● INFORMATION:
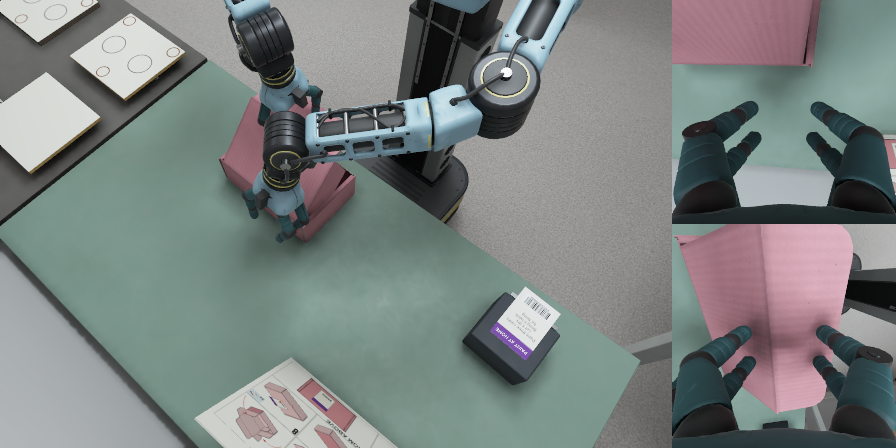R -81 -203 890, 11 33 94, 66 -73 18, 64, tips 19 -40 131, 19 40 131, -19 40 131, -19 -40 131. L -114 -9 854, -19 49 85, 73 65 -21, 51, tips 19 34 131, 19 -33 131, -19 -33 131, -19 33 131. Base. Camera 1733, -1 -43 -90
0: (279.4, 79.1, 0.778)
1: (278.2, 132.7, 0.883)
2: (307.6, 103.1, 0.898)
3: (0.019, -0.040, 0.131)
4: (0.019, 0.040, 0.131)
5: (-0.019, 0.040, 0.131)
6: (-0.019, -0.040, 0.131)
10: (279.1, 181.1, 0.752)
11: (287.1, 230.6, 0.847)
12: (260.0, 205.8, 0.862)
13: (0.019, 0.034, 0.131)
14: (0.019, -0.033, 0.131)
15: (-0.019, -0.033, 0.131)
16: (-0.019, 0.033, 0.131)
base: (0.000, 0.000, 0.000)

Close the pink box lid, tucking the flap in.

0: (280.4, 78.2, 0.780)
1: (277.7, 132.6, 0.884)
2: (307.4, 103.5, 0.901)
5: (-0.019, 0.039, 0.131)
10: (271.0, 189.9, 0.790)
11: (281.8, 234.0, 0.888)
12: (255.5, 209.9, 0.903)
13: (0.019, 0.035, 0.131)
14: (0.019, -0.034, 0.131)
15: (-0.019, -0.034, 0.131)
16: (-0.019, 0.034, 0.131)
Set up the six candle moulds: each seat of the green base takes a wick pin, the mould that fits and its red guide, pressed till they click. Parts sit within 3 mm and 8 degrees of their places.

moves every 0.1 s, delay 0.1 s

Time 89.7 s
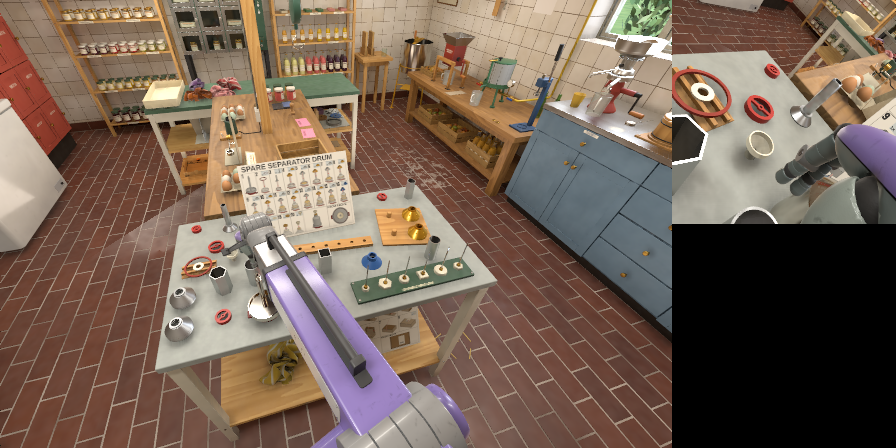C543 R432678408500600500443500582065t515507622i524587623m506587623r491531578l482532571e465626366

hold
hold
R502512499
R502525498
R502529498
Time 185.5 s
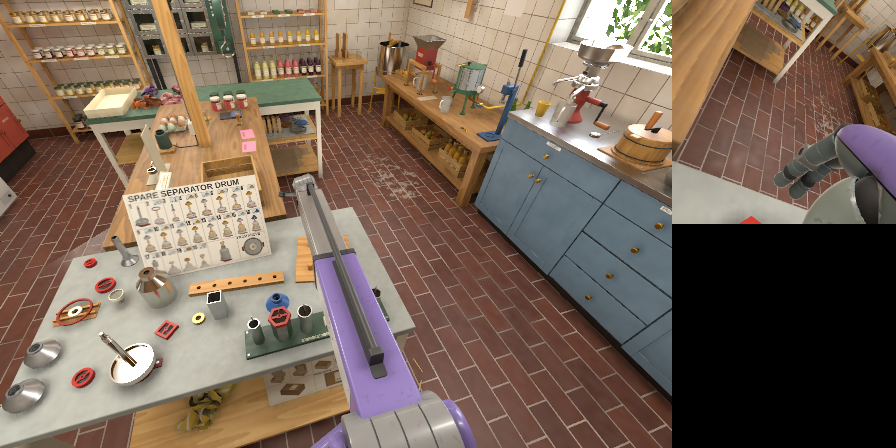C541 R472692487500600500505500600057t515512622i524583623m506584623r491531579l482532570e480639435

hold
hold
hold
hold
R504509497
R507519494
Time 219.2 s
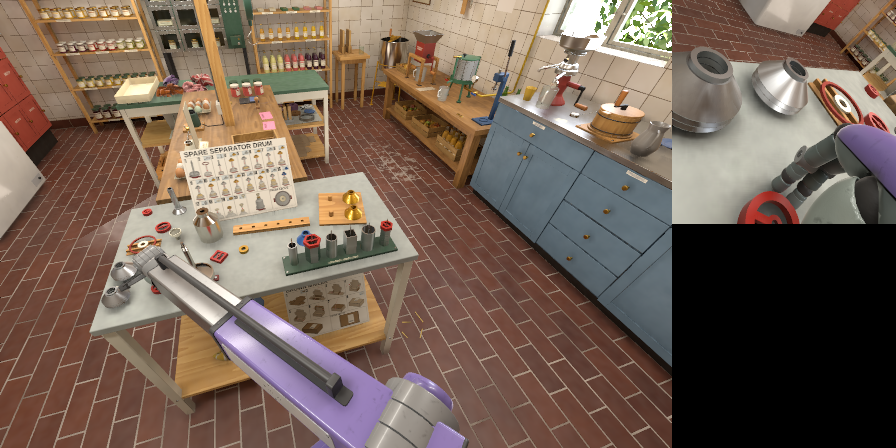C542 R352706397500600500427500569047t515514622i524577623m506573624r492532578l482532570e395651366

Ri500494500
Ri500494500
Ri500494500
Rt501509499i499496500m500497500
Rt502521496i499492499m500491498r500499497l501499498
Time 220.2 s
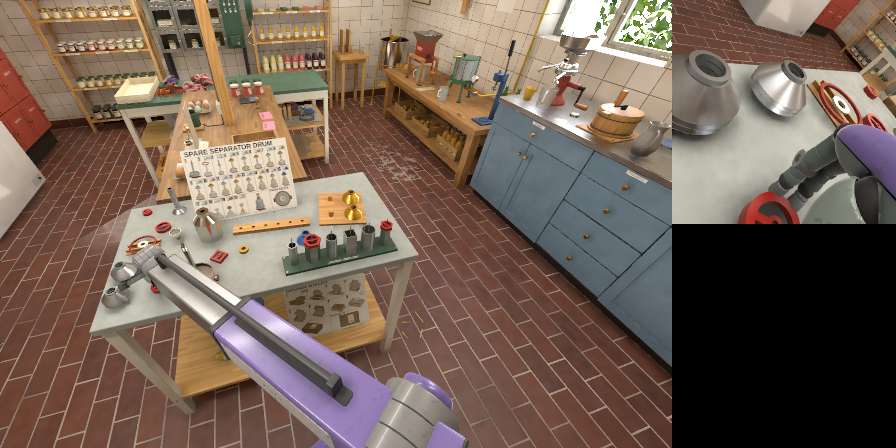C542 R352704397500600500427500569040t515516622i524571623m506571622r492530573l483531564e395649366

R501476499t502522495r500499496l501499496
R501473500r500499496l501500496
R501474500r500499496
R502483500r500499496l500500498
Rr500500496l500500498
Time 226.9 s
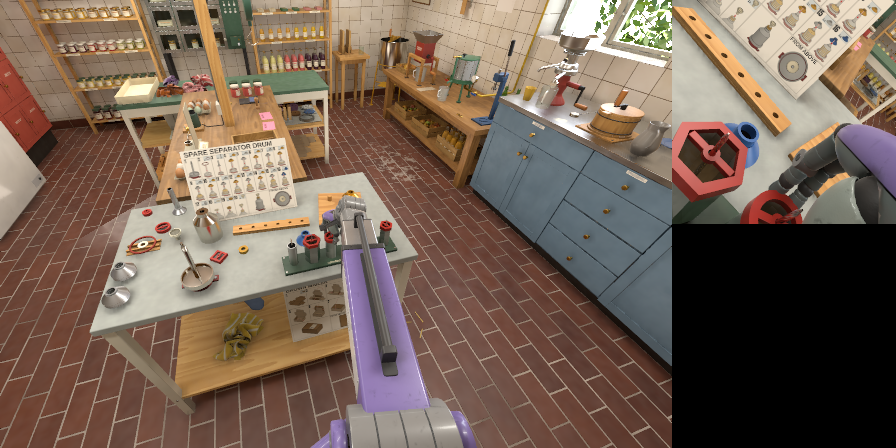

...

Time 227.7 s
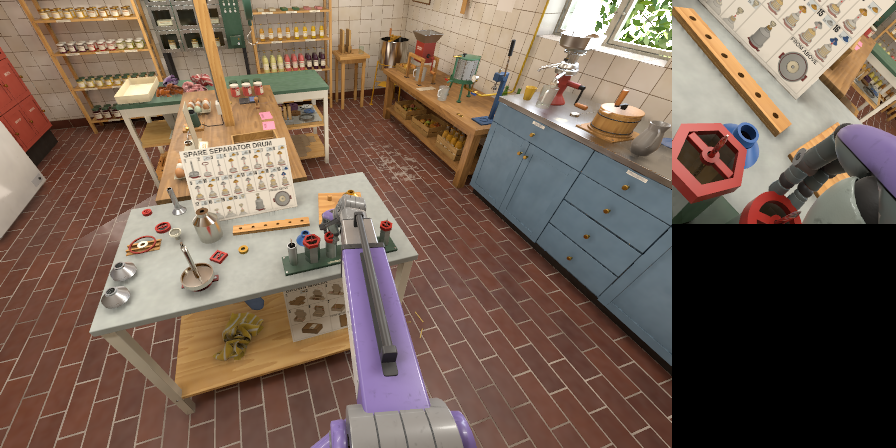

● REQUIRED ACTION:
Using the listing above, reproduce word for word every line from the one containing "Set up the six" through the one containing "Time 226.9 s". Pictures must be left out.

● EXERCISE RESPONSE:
Set up the six candle moulds: each seat of the green base takes a wick pin, the mould that fits and its red guide, pressed till they click. Parts sit within 3 mm and 8 degrees of their places.

moves every 0.1 s, delay 0.1 s

Time 89.7 s
C543 R432678408500600500443500582065t515507622i524587623m506587623r491531578l482532571e465626366

hold
hold
R502512499
R502525498
R502529498
Time 185.5 s
C541 R472692487500600500505500600057t515512622i524583623m506584623r491531579l482532570e480639435

hold
hold
hold
hold
R504509497
R507519494
Time 219.2 s
C542 R352706397500600500427500569047t515514622i524577623m506573624r492532578l482532570e395651366

Ri500494500
Ri500494500
Ri500494500
Rt501509499i499496500m500497500
Rt502521496i499492499m500491498r500499497l501499498
Time 220.2 s
C542 R352704397500600500427500569040t515516622i524571623m506571622r492530573l483531564e395649366

R501476499t502522495r500499496l501499496
R501473500r500499496l501500496
R501474500r500499496
R502483500r500499496l500500498
Rr500500496l500500498
Time 226.9 s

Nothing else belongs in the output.